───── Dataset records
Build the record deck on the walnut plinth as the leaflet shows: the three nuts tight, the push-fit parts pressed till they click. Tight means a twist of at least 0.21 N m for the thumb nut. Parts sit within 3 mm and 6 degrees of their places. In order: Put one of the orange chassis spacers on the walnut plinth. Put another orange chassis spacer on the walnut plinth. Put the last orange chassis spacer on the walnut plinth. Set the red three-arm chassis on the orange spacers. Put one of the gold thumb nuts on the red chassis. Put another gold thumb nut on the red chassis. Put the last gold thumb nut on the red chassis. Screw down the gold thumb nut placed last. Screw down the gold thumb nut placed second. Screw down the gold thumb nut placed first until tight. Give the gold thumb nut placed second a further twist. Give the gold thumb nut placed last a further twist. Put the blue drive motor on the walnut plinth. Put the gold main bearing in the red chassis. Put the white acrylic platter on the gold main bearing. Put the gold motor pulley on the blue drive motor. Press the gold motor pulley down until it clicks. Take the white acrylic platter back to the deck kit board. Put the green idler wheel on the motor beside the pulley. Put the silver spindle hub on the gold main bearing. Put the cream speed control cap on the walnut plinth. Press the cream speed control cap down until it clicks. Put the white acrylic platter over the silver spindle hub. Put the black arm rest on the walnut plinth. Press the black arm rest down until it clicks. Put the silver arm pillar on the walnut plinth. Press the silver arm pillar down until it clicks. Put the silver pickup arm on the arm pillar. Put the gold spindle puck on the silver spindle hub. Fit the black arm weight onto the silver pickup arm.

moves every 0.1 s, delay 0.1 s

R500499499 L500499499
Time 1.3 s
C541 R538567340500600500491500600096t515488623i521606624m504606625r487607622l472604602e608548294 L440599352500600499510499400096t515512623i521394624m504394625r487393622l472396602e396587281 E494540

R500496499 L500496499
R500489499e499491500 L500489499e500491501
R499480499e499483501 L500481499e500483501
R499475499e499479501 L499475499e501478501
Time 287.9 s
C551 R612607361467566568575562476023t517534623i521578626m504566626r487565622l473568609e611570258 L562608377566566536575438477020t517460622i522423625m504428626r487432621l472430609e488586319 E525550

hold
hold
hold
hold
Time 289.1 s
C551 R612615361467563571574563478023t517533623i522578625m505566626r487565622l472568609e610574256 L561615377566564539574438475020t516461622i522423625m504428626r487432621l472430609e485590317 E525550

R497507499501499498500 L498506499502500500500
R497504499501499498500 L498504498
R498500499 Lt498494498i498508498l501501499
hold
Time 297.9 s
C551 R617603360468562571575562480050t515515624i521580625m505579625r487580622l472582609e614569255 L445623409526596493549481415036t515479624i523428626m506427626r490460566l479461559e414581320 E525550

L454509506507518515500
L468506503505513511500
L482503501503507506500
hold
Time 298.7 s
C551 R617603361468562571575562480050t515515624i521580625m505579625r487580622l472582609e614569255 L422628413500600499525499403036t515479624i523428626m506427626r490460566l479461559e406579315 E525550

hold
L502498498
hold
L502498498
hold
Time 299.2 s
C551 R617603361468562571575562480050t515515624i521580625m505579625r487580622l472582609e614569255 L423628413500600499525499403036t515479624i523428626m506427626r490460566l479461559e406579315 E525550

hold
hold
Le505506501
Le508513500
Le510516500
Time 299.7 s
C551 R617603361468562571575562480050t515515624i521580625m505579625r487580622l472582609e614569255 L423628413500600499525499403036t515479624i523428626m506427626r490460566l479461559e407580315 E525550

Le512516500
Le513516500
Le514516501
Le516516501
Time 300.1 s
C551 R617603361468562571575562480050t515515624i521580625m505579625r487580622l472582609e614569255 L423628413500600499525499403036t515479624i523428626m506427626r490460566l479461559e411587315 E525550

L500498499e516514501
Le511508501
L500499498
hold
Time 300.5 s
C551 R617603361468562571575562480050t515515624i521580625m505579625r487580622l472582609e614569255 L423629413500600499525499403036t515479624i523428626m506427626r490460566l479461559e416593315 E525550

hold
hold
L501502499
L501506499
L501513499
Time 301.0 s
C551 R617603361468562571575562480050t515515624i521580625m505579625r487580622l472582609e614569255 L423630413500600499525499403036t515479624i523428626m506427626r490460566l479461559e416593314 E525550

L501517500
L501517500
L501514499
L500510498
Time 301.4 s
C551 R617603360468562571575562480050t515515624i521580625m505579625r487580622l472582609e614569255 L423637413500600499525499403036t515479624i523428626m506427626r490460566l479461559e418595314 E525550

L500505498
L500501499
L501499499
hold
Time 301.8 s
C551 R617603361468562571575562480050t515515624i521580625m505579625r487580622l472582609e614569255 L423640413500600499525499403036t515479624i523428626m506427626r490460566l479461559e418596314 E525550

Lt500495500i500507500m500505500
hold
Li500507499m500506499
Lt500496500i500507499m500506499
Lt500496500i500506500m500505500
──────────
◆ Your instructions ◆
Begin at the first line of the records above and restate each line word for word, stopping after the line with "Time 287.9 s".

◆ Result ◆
Build the record deck on the walnut plinth as the leaflet shows: the three nuts tight, the push-fit parts pressed till they click. Tight means a twist of at least 0.21 N m for the thumb nut. Parts sit within 3 mm and 6 degrees of their places. In order: Put one of the orange chassis spacers on the walnut plinth. Put another orange chassis spacer on the walnut plinth. Put the last orange chassis spacer on the walnut plinth. Set the red three-arm chassis on the orange spacers. Put one of the gold thumb nuts on the red chassis. Put another gold thumb nut on the red chassis. Put the last gold thumb nut on the red chassis. Screw down the gold thumb nut placed last. Screw down the gold thumb nut placed second. Screw down the gold thumb nut placed first until tight. Give the gold thumb nut placed second a further twist. Give the gold thumb nut placed last a further twist. Put the blue drive motor on the walnut plinth. Put the gold main bearing in the red chassis. Put the white acrylic platter on the gold main bearing. Put the gold motor pulley on the blue drive motor. Press the gold motor pulley down until it clicks. Take the white acrylic platter back to the deck kit board. Put the green idler wheel on the motor beside the pulley. Put the silver spindle hub on the gold main bearing. Put the cream speed control cap on the walnut plinth. Press the cream speed control cap down until it clicks. Put the white acrylic platter over the silver spindle hub. Put the black arm rest on the walnut plinth. Press the black arm rest down until it clicks. Put the silver arm pillar on the walnut plinth. Press the silver arm pillar down until it clicks. Put the silver pickup arm on the arm pillar. Put the gold spindle puck on the silver spindle hub. Fit the black arm weight onto the silver pickup arm.

moves every 0.1 s, delay 0.1 s

R500499499 L500499499
Time 1.3 s
C541 R538567340500600500491500600096t515488623i521606624m504606625r487607622l472604602e608548294 L440599352500600499510499400096t515512623i521394624m504394625r487393622l472396602e396587281 E494540

R500496499 L500496499
R500489499e499491500 L500489499e500491501
R499480499e499483501 L500481499e500483501
R499475499e499479501 L499475499e501478501
Time 287.9 s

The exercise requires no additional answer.